Procedimento cautelar;
legitimidade processual; incertos
I - A legitimidade processual não se confunde com a legitimidade substantiva, consistindo esta no pressuposto jurídico de uma determinada acção, pelo que é errónea a concepção de que a legitimidade processual mais não é do que a recepção no plano adjectivo da sua congénere substantiva.
II – Em sede de providência cautelar não especificada em que o requerente peticiona a apreensão imediata de veículo automóvel entregue a terceiro com base em contrato de Aluguer Operacional de Automóveis que resolveu , e tendo a viatura sido furtada, porque não tem a requerente, conforme alega, possibilidade de identificar os interessados directos em contradizer por desconhecer quem detém a viatura, os incertos são parte legítima, face à configuração da relação controvertida apresentada pela requerente, cabendo a sua representação ao Ministério Público – art. 22 CPC.
2. Na fundamentação do acórdão afirma-se o seguinte:
"Instaurou a requerente o presente procedimento cautelar contra incertos com fundamento no facto da viatura, objecto do contrato de aluguer celebrado entre si e a B, ter sido furtada, desconhecendo-se quem a detém, bem como o seu paradeiro.
Após audição das testemunhas foi proferida decisão que, julgando os incertos parte ilegítima, absolveu-os da instância, com fundamento no facto de que a acção contra incertos tem lugar quando a não haja possibilidade de identificar os interessados directos em contradizer (art. 22 CPC) sendo que, no caso concreto, tendo o contrato de aluguer da viatura sido celebrado com a B, o procedimento cautelar deveria ter sido instaurado contra esta e não já contra aqueles.
“Após a revisão de 1995/96, a legitimidade processual singular (1) tem de ser apreciada e determinada pela utilidade ou prejuízo que da procedência ou improcedência da acção possa advir para as partes, de acordo com a configuração que o autor dá na acção à relação controvertida (cf. art. 30 LN e 26 da LV).

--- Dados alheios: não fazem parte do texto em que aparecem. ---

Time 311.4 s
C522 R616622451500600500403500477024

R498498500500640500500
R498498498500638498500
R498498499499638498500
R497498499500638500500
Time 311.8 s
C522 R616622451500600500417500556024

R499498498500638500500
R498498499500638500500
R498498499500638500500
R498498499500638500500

A legitimidade processual não se confunde com a legitimidade substantiva, consistindo esta no pressuposto jurídico de uma determinada acção, pelo que é errónea a concepção de que a legitimidade processual mais não é do que a recepção no plano adjectivo da sua congénere substantiva.

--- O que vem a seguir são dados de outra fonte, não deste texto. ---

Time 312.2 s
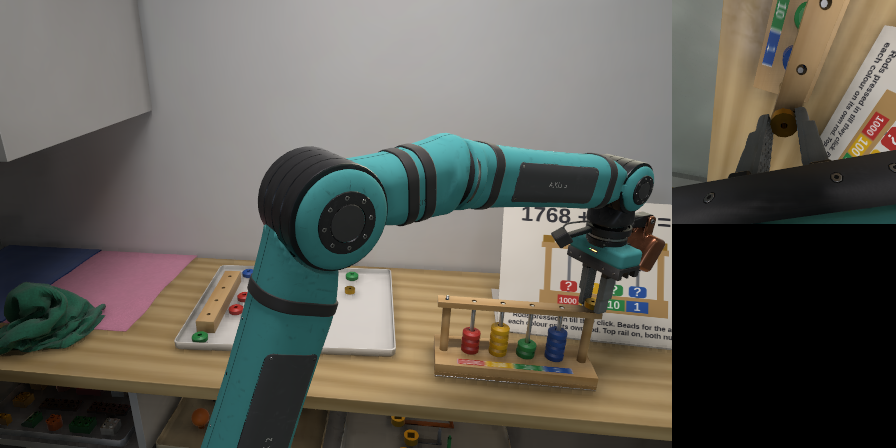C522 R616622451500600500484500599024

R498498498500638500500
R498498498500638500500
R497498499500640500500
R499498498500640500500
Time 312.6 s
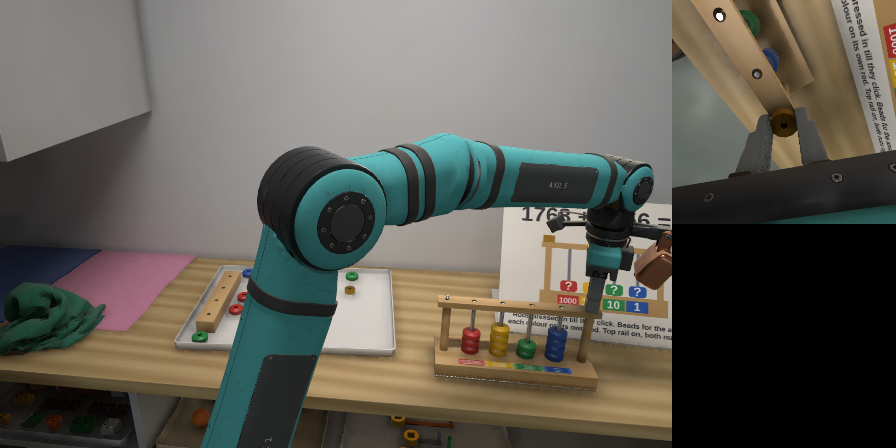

Ficou assim esclarecido, através da nova redacção art. 30/3 (26/3 LV), o tema de uma velha polémica relativo à apreciação da legitimidade das partes, que dividiu durante dezenas de anos a doutrina e a jurisprudência, acolhendo-se a posição de Barbosa de Magalhães na polémica travada com Alberto dos Reis, a propósito de um acórdão da Relação de Lisboa, de 16 de Janeiro de 1918 [...].

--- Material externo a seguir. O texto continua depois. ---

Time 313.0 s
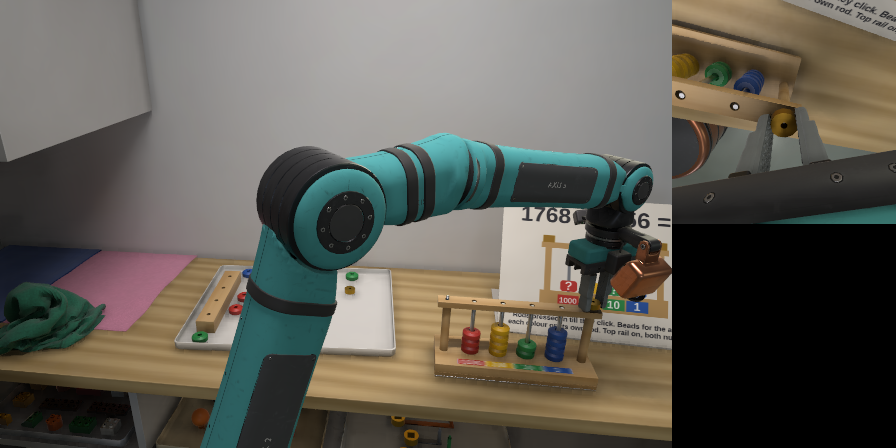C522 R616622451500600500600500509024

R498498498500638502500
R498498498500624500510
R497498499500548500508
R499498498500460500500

Deste modo, é hoje indubitável que o demandante assegura a legitimidade singular activa na acção se se identificar ele próprio como o titular da relação controvertida.
A questão era esta, em síntese: uma empresa comercial, alegando ter realizado a compra de 60 toneladas de chumbo ao réu, exigiu deste a entrega, que ainda não fora efectuada, de 23 toneladas ou, em alternativa, a respectiva indemnização por perdas e danos. O réu defendeu-se alegando a sua ilegitimidade, pois interviera no contrato apenas como representante do vendedor. A primeira instância aceitou esta defesa, mas a Relação julgou o réu parte legítima e a acção improcedente, tese que veio a ser defendida por B. Magalhães, por entender que basta que as partes sejam titulares da pretensa relação jurídica controvertida para serem tidas como legítimas, mas contrariada por A. Reis, o qual fazia depender a legitimidade da efectiva titularidade da relação jurídica controvertida.
Ou seja, o formulante do pedido deduzido é, para a aferição da legitimidade processual, o suposto titular da pretensão formulada.
Afastada a concepção objectivista da legitimidade, nenhuma dificuldade surge agora na diferenciação da sua congénere substantiva e evita confundir o aspecto da legitimidade, enquanto pressuposto processual, com o da procedência da acção”.
Tal como referido supra o interesse em contradizer assenta no prejuízo que advenha para o réu a procedência da acção.
In casu, atenta a pretensão da requerente e os factos alegados na p.i., não obstante o contrato de aluguer ter sido celebrado com a B, face ao furto da viatura, afastado está o seu interesse em contradizer porquanto, apesar da resolução do contrato acarretar a entrega do veículo, está impedida de o fazer.
Ora, tendo a viatura sido furtada e não tendo a requerente, conforme alegado, possibilidade de identificar os interessados directos em contradizer por desconhecer quem a detém, os incertos são parte legítima, face à configuração da relação controvertida apresentada pela requerente, cabendo a sua representação ao Ministério Público – art. 22 CPC."